By Nicole Capozziello
Published May 12, 2021
Graduating is both an uncertain and exciting time – and perhaps never more so than in 2021. At this year's commencement ceremonies, two student speakers will have the honor of sending their fellow School of Engineering and Applies Sciences graduates off into this next chapter.
Barnard Uche Onyenucheya, a PhD student in electrical engineering, will address his fellow graduate students on May 14 while Amy Faville, a mechanical engineering major, will speak at the undergraduate ceremony on May 15.
The students earned first place in the Student Speaker Competition, an annual event run by Christine Human, associate dean for accreditation and student affairs. The event is organized into two competitions: one for graduate students and the other for undergraduate students. “The competition is open to all students participating in the School of Engineering and Applied Sciences commencement ceremony,” says Human. “This year, we had an outstanding pool made up of nine graduate students and 10 graduate students.”
A panel of faculty and staff volunteers choose the winners, whose speeches are evaluated based on relevancy, appropriateness of content and delivery. In addition to presenting their speeches at commencement, the winners also receive a custom UB class ring.
“Each year, I’m more impressed by the students we have here in the School of Engineering and Applied Sciences. Their perspectives and motivation never fail to inspire me,” says Human.
“I saw this as an outstanding opportunity to both improve my professional public speaking skills and to instill a feeling of hope and excitement for the future in my fellow graduates,” says Faville of her inspiration to enter the contest. “The past four years have been tough and this class has faced numerous hurdles. I wanted to remind them that regardless of how challenging it has been, each and every one of them should be immensely proud of their accomplishments.”
Faville, who hails from Avon, NY, comes from a family of engineers.
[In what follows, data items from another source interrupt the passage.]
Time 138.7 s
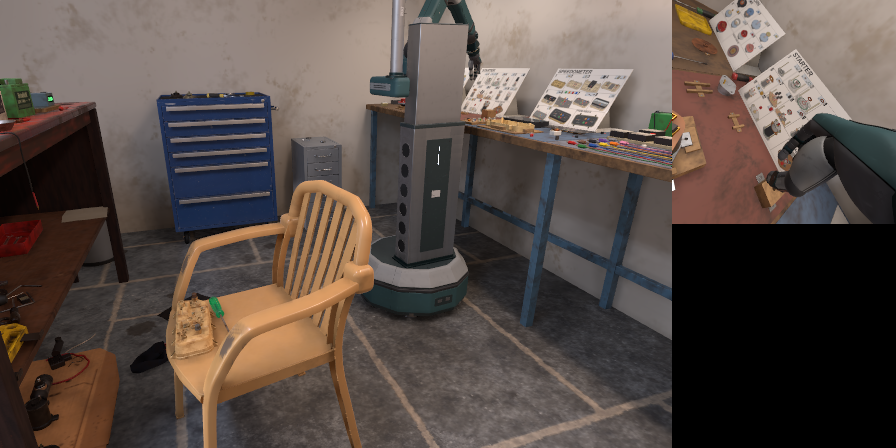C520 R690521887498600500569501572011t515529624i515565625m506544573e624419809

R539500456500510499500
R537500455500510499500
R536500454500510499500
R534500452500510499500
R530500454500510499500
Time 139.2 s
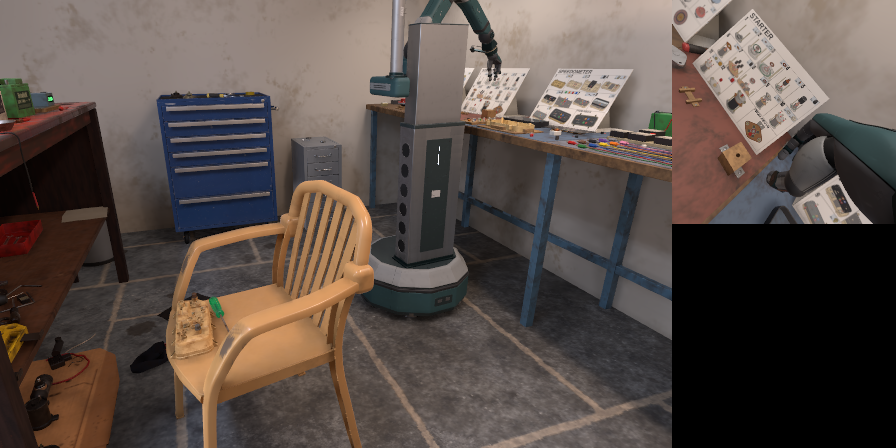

During her time at UB, she has been a research assistant under Matthew Burge, an assistant professor of teaching in the Department of Mechanical and Aerospace Engineering, where she evaluates methods for the observation of fluid and heat transfer phenomena. She’s also been involved in the freshman engineering course EAS199, where she’s mentored projects groups and worked as a teaching assistant for labs.
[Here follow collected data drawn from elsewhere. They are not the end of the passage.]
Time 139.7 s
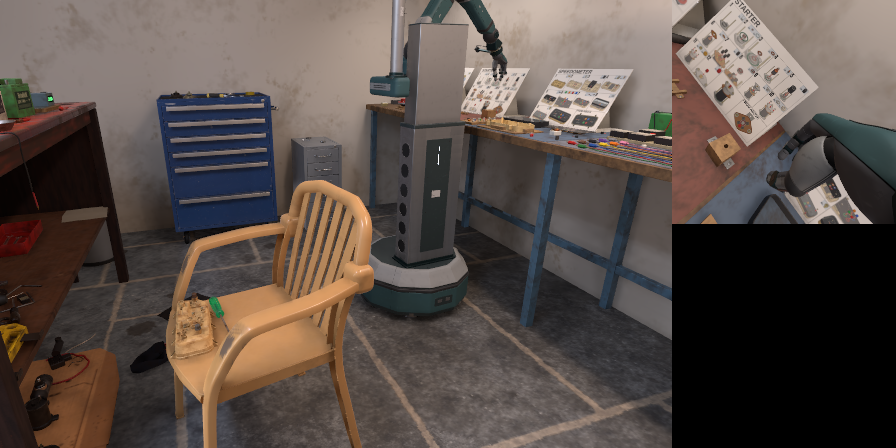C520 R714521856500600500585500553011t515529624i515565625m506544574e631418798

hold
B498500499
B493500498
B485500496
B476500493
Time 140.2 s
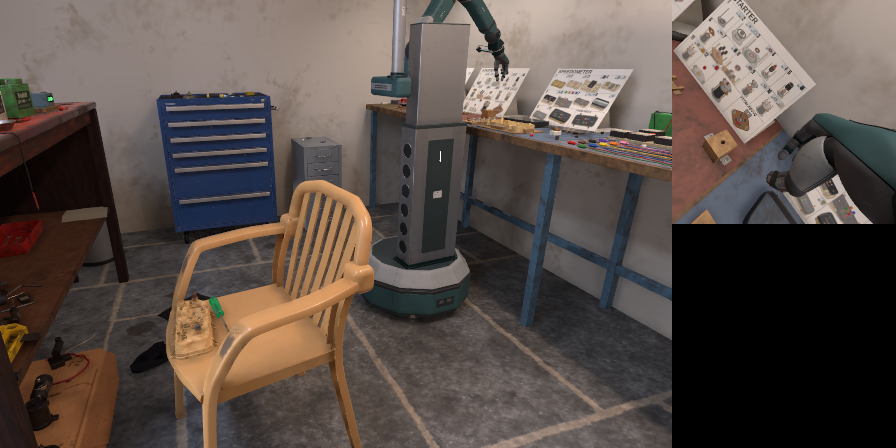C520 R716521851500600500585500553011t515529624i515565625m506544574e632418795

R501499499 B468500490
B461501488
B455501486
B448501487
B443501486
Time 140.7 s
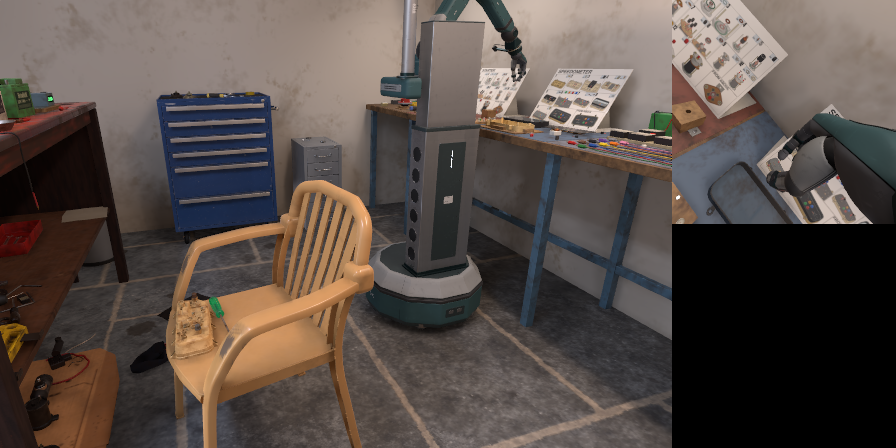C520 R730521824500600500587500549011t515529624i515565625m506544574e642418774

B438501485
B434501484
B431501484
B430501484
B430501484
Outside of the classroom, Faville has been an active member of Theta Tau, a professional co-ed engineering fraternity on campus. She was recently honored as the recipient of the 2021 MAE Student Excellence Chair’s Award, which recognizes an individual’s promotion of engineering culture at UB and efforts spanning all engineering principles.
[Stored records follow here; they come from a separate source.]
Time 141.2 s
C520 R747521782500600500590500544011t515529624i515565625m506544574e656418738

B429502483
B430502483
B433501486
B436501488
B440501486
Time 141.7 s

Upon graduation, Faville looks forward to starting at Fisher-Price as a product development engineer and pursuing a Masters of Engineering Management here at UB.
“My favorite memory from my time at UB is my study abroad experience in Troyes, France,” says Faville. “Not only did this time give me a chance to experience a variety of cultures and global history, but it gave me a special opportunity to connect with like-minded engineers within SEAS. This study abroad was an amazingly run program that I strongly encourage every younger engineer to pursue – it provided me with lifelong friends and memories.”
Graduate student speaker Barnard Onyenucheya hails from the Bronx, N.Y. A four-year letter winner on the University at Buffalo men’s basketball team, Onyenucheya received both his bachelor of science and master of science degrees in electrical engineering from UB.
“I don't think I fit the traditional mold of someone completing a PhD in electrical engineering so I thought giving people insight into my journey would be interesting and inspiring,” says Onyenucheya. “To address your peers is the highest honor that anyone could ask for in any ceremony. I know that I will be representing not only the Class of 2021 but the University at Buffalo as a whole, which is something I'm honored by.”
Onyenucheya was a recipient of the National Science Foundation Bridge to the Doctorate Fellowship and is the co-founder of the Engineering Cooperative Society, which funds and provides outreach to underrepresented students in STEM. He is also the founder of the creative engineering solutions start-up Epsilon Blue LLC.
“During my time at UB, some faculty, coaches and classmates turned out to be much more than just their title – they became family,” says Onyenucheya. “I really believe the university fosters an environment where strangers become so involved and shower you with so much support that they become integrated in your life forever.”